Athens: a Violent Reality
Completely unprepared for life in Greece—a country with a highly complex bureaucracy and systems that are often inadequate even for Greek nationals—, with no state support nor guidance, many find overcrowded, black-market community apartments to be the only realistic option available. Meanwhile, self-organised solidarity refugee squats, which have in previous years offered a viable alternative for some, have been targeted and repeatedly subjected to evictions by successive governments, further narrowing the already limited options for safe housing.
Facebook page of Kostas Bakoyiannis; former Mayor of Athens and nephew of the current Prime Minister
The Facebook page of former Mayor of Athens, and nephew
Despite the former mayor of Athens’ endorsement of the Homeless Bill of Rights in 2021—a declaration aimed at recognising housing as a fundamental right for all individuals—the government has left refugees, asylum seekers, and migrants entirely vulnerable to the city’s harsh realities. Athens now subjects people on the move, including children, to severe risks of exploitation and abuse, a situation further exacerbated by the systematic closure of all available housing programmes.

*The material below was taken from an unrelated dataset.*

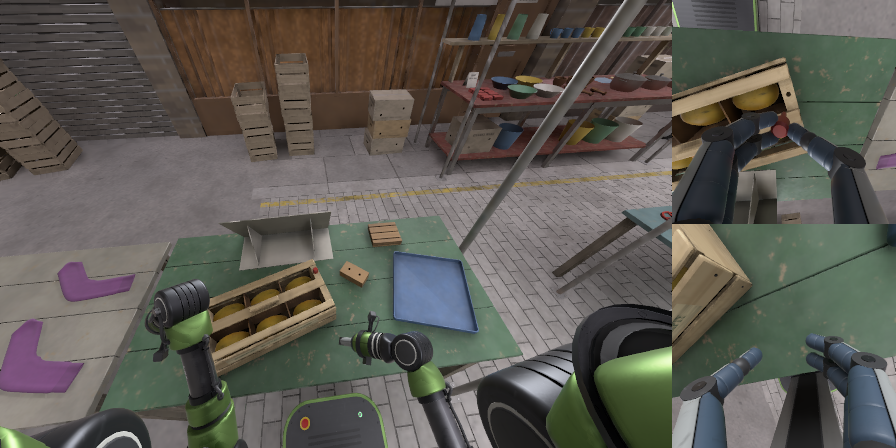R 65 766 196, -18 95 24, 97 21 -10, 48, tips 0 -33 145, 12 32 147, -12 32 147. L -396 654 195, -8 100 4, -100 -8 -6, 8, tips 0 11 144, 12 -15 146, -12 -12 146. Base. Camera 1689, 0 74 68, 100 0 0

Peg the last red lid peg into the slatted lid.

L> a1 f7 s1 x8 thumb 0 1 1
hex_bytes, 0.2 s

The state’s exclusionary policies aim to push people on the move into invisibility, creating an illusion of effective ‘migration management’ that comes at the expense of those it is meant to support. While Athenian neighborhoods evolve and transform, people on the move are forced into hiding in overcrowded apartments faced with multiple layers of state violence and neglect. Left without real alternatives, they navigate a system designed to exclude rather than support, trapped in a cycle of poverty and marginalisation.